Another approach is to interpret our results in terms of “analogical inference” (Gross & Greene, 2007). Under their procedure, participants learned an ordering task by trial and error using a training list, and then were asked to infer the order of items in a novel testing list. If participants carried their task representation of the ordering rule from one list to another, they could be considered to solve the testing list “by analogy” to the rule established by the training list, doing so implicitly. In this sense, “analogical inference” is broadly defined, and not necessarily limited to serial learning. We would agree that transfer of serial learning between training and derived lists (or, indeed, from one serial learning task to another, as in Jensen et al., 2013) is broadly “analogical” in the sense described by Gross and Greene (2007), as an implicit and automatic carryover of a task representation from one set of stimuli to the next. Positional and transitive inference, however, should instead be considered features of the way in which serial order is represented, and display specific properties (like distance effects) which provide information about those representations. Put another way, all demonstrations of TI via transfer tests are, at least to some degree, consistent with the idea of implicit analogical inference; however, analogical inference is too general to make specific predictions about serial learning performance; those require an understanding of how serial knowledge itself is represented.

Our results are difficult to explain by theories of reward association from the tradition of behavior analysis (reviewed by Vasconcelos, 2008). In their most basic form, theories of this type assume that participants make retrospective evaluations of the expected value associated with each stimulus, and then make comparisons of those value estimates to guide future choices. Such theories cannot account for transitive inference (specifically, for B > D preference in five-item lists) when only adjacent pairs are trained, because the stimuli B, C, and D all have equal expected values. Jensen, Muñoz, Alkan, Ferrera, and Terrace (2015) demonstrate this inability to perform TI via simulation. Jensen et al. (2019) further demonstrate that expected reward value cannot account for TI performance by varying reward magnitude directly.

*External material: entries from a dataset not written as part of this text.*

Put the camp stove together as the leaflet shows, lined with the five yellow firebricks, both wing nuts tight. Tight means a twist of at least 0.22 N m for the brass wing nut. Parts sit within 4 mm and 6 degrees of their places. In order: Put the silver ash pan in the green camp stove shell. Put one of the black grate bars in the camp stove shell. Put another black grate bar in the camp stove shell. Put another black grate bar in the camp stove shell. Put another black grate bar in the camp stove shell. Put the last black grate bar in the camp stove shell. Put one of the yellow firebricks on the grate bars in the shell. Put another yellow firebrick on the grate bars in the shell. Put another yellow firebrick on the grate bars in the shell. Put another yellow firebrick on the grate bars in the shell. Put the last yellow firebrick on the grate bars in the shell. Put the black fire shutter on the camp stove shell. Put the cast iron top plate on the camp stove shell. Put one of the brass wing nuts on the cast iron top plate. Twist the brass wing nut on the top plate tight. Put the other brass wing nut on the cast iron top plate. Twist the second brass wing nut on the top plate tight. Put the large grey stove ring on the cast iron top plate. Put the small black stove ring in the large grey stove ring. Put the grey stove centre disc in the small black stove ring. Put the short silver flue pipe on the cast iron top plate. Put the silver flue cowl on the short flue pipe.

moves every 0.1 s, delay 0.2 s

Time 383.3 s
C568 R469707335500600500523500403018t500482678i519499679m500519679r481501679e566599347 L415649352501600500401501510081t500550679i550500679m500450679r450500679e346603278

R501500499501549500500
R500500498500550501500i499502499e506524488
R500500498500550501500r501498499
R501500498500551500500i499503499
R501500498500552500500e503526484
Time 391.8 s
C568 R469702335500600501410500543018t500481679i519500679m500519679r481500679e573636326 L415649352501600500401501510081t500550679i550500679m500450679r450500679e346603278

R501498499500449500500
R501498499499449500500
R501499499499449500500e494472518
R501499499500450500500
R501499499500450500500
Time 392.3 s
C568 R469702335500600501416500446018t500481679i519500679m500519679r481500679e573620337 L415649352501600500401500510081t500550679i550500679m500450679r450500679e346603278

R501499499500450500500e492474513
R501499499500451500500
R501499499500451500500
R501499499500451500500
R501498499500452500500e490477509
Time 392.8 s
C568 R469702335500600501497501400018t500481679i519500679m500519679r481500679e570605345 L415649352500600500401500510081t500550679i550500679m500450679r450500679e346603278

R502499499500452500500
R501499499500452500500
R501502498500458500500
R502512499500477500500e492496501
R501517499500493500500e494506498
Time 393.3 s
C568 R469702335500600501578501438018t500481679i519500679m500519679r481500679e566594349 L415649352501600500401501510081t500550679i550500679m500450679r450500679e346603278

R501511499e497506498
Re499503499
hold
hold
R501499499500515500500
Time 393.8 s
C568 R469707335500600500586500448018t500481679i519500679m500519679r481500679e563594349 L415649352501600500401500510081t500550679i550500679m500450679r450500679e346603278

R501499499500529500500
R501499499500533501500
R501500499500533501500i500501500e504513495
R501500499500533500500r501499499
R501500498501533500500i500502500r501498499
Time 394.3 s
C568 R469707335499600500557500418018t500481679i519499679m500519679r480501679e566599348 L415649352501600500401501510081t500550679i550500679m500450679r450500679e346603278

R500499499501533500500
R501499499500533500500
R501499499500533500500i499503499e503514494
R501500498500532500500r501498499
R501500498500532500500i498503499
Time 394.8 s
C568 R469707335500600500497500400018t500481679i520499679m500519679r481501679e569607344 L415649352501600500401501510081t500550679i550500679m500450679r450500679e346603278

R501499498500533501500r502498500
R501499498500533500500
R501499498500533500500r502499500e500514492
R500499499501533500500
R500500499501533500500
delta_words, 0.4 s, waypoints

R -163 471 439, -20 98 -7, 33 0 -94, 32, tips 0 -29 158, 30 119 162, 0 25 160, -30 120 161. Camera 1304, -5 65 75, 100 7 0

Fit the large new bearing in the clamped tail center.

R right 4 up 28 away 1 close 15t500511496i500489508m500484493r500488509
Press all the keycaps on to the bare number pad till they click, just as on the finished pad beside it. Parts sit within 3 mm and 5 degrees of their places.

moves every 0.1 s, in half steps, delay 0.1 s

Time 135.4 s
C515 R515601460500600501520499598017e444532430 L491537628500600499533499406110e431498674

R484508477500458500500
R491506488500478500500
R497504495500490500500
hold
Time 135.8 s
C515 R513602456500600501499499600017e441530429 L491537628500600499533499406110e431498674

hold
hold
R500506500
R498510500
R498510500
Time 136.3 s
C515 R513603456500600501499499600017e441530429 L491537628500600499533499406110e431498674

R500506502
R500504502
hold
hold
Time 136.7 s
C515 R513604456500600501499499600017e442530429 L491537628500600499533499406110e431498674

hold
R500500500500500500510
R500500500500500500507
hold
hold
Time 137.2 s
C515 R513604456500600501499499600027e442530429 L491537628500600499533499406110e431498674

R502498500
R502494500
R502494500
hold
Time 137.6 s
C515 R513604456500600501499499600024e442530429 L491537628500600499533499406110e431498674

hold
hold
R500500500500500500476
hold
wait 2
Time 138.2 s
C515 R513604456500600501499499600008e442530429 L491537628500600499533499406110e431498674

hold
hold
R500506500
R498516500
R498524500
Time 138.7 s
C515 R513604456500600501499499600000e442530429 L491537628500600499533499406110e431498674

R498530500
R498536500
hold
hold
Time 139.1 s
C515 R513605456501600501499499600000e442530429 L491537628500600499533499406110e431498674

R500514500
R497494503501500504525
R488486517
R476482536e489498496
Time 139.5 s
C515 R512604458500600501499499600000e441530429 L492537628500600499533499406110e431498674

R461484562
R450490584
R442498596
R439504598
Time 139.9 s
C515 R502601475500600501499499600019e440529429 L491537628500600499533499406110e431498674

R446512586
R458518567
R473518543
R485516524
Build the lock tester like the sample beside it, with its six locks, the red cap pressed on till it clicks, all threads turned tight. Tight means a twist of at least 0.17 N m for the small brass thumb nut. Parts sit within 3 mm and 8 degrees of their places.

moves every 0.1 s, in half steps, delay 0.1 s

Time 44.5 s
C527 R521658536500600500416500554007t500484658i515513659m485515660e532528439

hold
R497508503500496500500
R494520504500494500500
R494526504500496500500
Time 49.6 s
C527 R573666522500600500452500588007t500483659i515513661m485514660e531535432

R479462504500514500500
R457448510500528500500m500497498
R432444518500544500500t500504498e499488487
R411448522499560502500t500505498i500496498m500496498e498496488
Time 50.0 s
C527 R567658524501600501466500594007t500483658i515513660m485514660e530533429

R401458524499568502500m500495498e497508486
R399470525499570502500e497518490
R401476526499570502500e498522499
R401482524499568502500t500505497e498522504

To counter this criticism, more elaborate associative models have been used to explain results that appear to provide evidence of TI, notably the “value transfer model” (VTM; Wynne, 1995). Under this model, the associative value of each stimulus is “contagious,” and transfers some of its luster (or lack thereof) to the stimuli with which it is paired. Because A has an expected value of 100%, VTM proposes that the expected value for B should be somewhat greater than that of C or D because B has been paired with A in the past. Likewise, the expected value for D should be diminished somewhat because of its association with E (which, in a five-item list, is never rewarded). This contagion then propagates from item to item toward the center of each list.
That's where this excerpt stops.